Researchers at the University of Illinois at Urbana-Champaign have developed technology that enables a smartphone to perform lab-grade medical diagnostic tests that typically require large, expensive instruments.
Costing only $550, the spectral transmission-reflectance-intensity (TRI)-Analyzer from Bioengineering and Electrical & Computer Engineering Professor Brian Cunningham's lab attaches to a smartphone and analyzes patient blood, urine, or saliva samples as reliably as clinic-based instruments that cost thousands of dollars.
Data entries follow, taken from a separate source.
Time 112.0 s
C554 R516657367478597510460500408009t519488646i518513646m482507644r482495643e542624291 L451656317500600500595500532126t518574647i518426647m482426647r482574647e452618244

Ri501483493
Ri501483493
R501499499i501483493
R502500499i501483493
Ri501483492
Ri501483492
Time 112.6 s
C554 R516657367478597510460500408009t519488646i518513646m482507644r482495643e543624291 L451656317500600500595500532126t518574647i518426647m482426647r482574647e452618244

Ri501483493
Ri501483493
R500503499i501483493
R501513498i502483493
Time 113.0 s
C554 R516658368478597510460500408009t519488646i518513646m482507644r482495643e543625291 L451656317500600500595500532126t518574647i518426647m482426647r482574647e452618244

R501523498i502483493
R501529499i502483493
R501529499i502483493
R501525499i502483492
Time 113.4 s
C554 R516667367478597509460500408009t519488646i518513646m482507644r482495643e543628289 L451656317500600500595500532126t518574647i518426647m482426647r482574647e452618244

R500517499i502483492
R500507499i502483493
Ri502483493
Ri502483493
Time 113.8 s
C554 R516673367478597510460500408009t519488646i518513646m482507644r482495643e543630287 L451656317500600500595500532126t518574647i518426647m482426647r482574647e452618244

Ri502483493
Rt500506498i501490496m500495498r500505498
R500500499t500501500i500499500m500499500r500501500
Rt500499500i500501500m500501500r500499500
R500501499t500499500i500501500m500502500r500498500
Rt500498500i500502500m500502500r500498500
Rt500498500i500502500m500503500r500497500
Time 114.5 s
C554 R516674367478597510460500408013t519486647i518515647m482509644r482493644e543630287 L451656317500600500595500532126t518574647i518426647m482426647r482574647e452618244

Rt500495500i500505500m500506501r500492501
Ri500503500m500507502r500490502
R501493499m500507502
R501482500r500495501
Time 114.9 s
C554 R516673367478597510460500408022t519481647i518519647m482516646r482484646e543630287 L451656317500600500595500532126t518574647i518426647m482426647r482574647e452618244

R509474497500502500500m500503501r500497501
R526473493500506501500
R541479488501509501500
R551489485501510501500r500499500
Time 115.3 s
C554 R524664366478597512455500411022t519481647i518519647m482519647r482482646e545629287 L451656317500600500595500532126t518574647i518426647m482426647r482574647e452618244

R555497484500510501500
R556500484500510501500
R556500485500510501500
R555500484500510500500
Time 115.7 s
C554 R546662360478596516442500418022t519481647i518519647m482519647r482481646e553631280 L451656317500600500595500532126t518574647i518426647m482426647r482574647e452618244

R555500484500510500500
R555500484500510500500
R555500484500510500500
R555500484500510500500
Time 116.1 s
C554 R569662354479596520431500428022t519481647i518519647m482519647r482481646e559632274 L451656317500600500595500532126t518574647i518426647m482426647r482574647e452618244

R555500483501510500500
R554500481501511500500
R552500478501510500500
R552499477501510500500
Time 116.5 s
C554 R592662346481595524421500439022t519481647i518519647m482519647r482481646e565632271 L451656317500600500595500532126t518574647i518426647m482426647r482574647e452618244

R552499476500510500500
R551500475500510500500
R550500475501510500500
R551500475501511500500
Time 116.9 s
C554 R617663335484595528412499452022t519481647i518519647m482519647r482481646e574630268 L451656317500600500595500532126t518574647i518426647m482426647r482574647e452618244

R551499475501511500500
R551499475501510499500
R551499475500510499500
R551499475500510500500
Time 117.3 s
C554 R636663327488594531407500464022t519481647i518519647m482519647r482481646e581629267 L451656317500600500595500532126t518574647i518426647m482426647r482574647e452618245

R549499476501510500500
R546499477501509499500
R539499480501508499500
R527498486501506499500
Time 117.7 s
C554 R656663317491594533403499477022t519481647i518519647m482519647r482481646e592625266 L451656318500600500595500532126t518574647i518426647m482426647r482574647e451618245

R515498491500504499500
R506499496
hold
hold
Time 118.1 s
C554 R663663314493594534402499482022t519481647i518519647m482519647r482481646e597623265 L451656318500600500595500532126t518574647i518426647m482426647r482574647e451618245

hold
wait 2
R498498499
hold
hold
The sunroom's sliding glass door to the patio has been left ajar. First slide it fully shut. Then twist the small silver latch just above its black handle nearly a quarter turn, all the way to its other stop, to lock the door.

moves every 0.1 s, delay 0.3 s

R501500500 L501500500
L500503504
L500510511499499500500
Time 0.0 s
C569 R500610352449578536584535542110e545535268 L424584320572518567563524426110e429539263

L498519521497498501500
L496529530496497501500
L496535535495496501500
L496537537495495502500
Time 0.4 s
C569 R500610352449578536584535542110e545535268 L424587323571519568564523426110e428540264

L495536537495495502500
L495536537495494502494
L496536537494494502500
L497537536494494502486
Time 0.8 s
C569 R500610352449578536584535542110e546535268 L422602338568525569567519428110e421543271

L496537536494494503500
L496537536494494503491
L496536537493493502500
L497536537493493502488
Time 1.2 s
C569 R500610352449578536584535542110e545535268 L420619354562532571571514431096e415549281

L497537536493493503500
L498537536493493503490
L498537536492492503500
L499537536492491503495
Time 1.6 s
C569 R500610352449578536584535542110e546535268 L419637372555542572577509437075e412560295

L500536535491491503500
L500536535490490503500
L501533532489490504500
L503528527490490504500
"Our TRI Analyzer is like the Swiss Army knife of biosensing," said Cunningham, the Donald Biggar Willett Professor of Engineering and director of the Micro + Nanotechnology Lab at Illinois, "It's capable of performing the three most common types of tests in medical diagnostics, so in practice, thousands of already-developed tests could be adapted to it."
Among the many diagnostic tests that can be adapted to their point-of-care smartphone format, is an enzyme-linked immunosorbent assay (ELISA), which detects and measures a wide variety of proteins and antibodies in blood and is commonly used for a wide range of health diagnostics tests.
The TRI Analyzer operates by converting the smartphone camera into a high-performance spectrometer, specifically, the analyzer illuminates a sample fluid with the phone's internal white LED flash or with an inexpensive external green laser diode, and then the light from the sample is collected in an optical fiber and guided through a diffraction grating into the phone's rear-facing internal camera.
These optical components are all arranged within a 3D-printed plastic cradle.